As the “blood” of modern industry, oil is important primary energy. It not only plays an important role in basic necessities but also works as an indispensable strategic resource for national survival and development that promotes the economy and safeguards security. Drilling is a key step in oil and gas exploitation, in which overflow is one of the greatest threats to the safety of the operation. If it is not handled properly, the overflow will evolve into a blowout, resulting in wellbore scrapping, which will not only cause great economic losses but also endanger the lives, property, and safety of drilling workers and surrounding people. The most effective prevention approach is the early detection of overflow. Therefore, predicting the occurrence of overflow based on real-time drilling data can strive for precious time control overflow, to reduce safety risks timely and effectively.

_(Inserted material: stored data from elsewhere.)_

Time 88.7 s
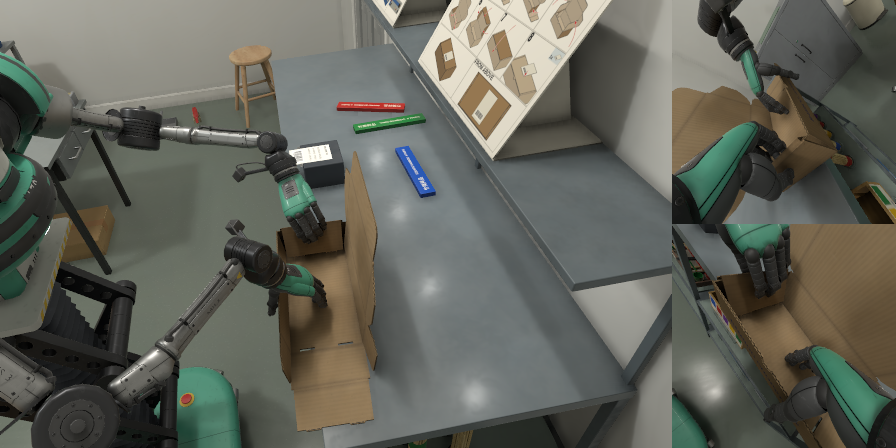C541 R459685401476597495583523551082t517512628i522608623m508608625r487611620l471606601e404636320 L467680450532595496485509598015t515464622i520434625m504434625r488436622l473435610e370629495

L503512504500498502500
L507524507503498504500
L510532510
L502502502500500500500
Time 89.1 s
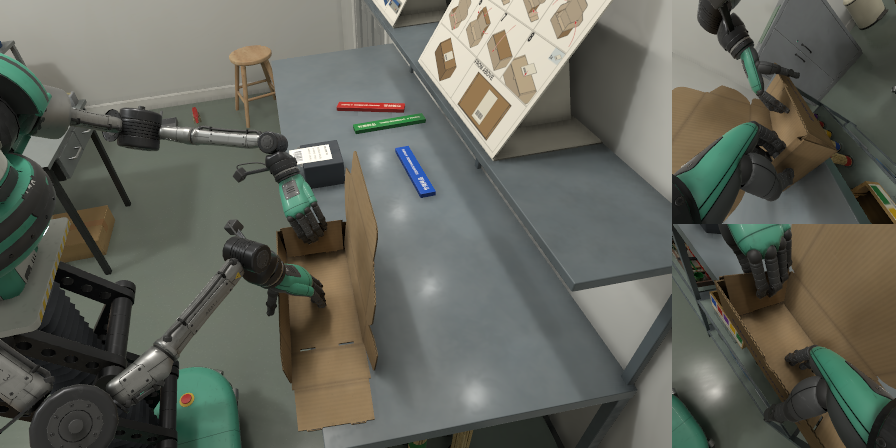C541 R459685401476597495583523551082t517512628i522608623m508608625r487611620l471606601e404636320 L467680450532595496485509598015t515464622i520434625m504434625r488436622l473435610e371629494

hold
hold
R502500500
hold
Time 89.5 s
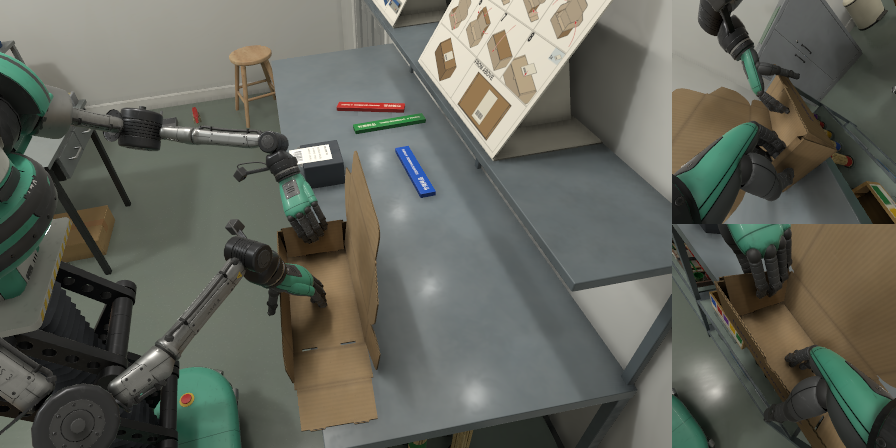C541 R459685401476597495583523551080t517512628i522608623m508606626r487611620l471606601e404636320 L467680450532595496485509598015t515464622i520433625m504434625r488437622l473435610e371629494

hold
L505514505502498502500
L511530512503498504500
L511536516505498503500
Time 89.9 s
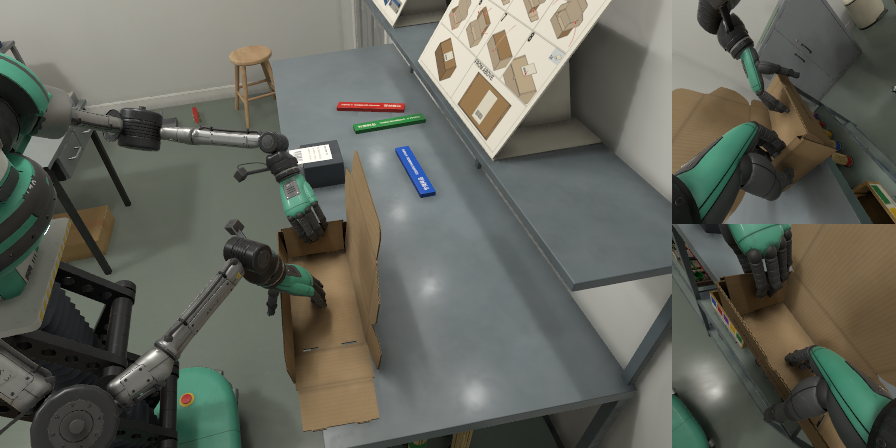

In the traditional oil drilling technique, overflow is usually judged by the drilling engineers on the ground with relevant instrument data, by analyzing the changes in drilling feature parameters, such as standpipe pressure, inlet and outlet flow difference, and so on. However, artificial judgment highly depends on the experience of engineers, and it brings great work pressure to the engineers. With the development of machine learning technology, more and more scholars construct machine-learning models to predict overflow risk. Hargreaves et al., (2001) analyzed deep-sea acoustic data to monitor overflow by Bayesian model and calculated the probability of overflow [
1]. Lian (2013) fused a rough set and support vector machine (RS-SVM) to monitor the occurrence of overflow [
2]. Lind et al., (2014) proposed a radial basis function (RBF) neural network based on the k-means clustering algorithm to predict drilling risk [
3]. Li et al., (2015) put forward a prediction method of the overflow based on the fuzzy expert system [
4]. Liang et al., (2018) proposed a fuzzy multilevel algorithm based on Particle swarm optimization (PSO) to optimize Support vector regression machine (SVR), and realized real-time dynamic evaluation of drilling risk [
5]. Liang et al., (2019) established a model for overflow diagnosis based on the monitoring of standpipe pressure and casing pressure in pressure wave transmission with the genetic algorithm and BP neural network (GA-BP). In this model, the genetic algorithm was used to accelerate the convergence speed of neural networks and avoid falling into the local extremum. The early diagnosis of drilling overflow was realized, and the misjudgment rate of drilling overflow was reduced [
6]. In the same year, based on the correlation between overflow accidents and the trend of casing pressure, Liang et al., proposed an intelligent early warning method for drilling overflow accidents based on an improved DBSCAN clustering method. The early warning method used the idea of time-series scanning and hierarchical rule clustering to improve the speed and accuracy of clustering [
7]. Zhu et al., (2019). collected data such as geological lithology, designed well structure, real-time drilling fluid performance, rock physical properties of backflow cuttings, and drilling engineering parameters to build an artificial neural network to predict the risk probability of stuck pipe [
8]. Sergey Borozdin et al., (2020) used deep learning method and created a drilling simulator, which makes it possible to recreate a digital twin of a real well and simulate an almost unlimited number of complications of various kinds on it [
9]. Mohammad Sabah et al., (2020) combined a number of heuristic search algorithms including genetic algorithm (GA), particle swarm size (PSO), and cuckoo search algorithm (COA), with multilayer perception (MLP) neural network and least square support vector machine (LSSVM) to present different hybrid algorithms in the prediction of lost circulation [
10]. Liu et al., (2021) developed a dynamic Bayesian network to create a dynamic risk assessment model for evaluating the safety of deep-water drilling operations [
11]. In the same year, Yin et al., applied a similar method to risk analysis of offshore blowout [
12], and Liang et al., established a random forest overflow accident identification and classification model based on bat algorithm optimization [
13]. Wang et al., (2022) proposed a drilling identification method based on optimized SVM [
14].
According to the above literature, machine-learning and deep-learning models, such as support vector machine (SVM), artificial neural network, long-term and short-term memory network (LSTM), and so on, become the main steam to predict overflow. The accuracy of these supervised learning-based methods highly depends on a large number of labeled training data. In practice, drilling data produced by one well is massive, and labeling data manually is time-consuming and heavily dependent on the experience of engineers. Besides, overflow data is very rare. The generalization ability limits the application of the above models in drilling engineering. Therefore, to solve the problem of the small amount of labeled data and a large number of unlabeled data, a semi-supervised learning model is proposed that can predict overflow with limited label data.